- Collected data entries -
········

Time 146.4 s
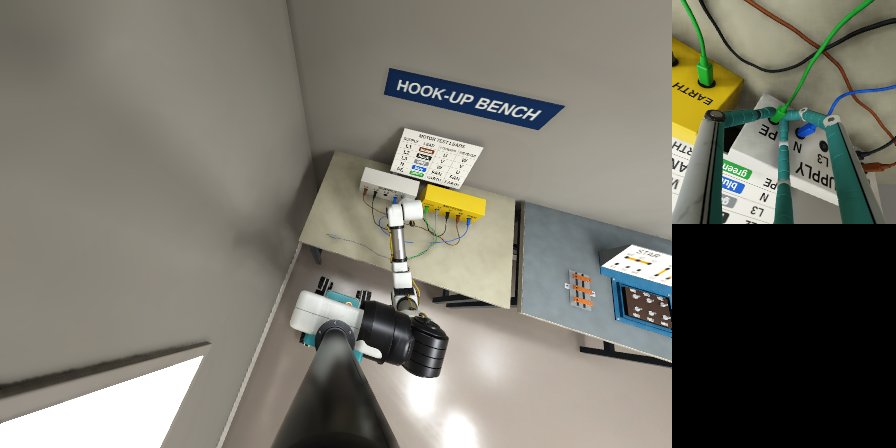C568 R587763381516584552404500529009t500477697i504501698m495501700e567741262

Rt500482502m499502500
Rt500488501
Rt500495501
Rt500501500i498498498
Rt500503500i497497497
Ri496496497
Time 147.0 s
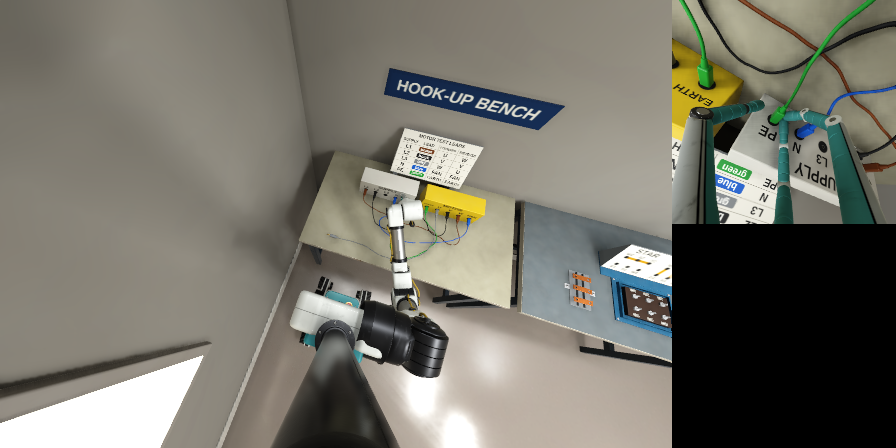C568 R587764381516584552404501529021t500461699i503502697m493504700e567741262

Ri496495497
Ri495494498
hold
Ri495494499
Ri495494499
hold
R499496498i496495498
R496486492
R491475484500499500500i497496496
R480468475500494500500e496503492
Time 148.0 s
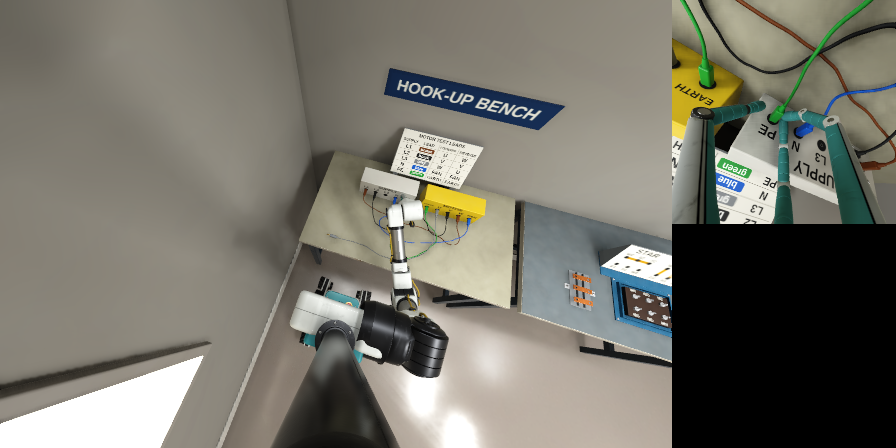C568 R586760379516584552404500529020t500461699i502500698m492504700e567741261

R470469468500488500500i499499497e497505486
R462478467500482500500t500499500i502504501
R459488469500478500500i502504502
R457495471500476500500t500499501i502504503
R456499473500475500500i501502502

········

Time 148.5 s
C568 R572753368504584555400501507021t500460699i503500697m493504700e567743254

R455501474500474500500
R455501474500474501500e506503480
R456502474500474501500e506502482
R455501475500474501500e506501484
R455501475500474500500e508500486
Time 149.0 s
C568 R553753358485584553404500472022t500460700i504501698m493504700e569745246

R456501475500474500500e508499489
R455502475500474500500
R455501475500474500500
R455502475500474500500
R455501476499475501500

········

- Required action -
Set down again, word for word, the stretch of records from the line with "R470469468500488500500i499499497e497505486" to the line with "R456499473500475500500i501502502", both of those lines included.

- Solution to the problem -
R470469468500488500500i499499497e497505486
R462478467500482500500t500499500i502504501
R459488469500478500500i502504502
R457495471500476500500t500499501i502504503
R456499473500475500500i501502502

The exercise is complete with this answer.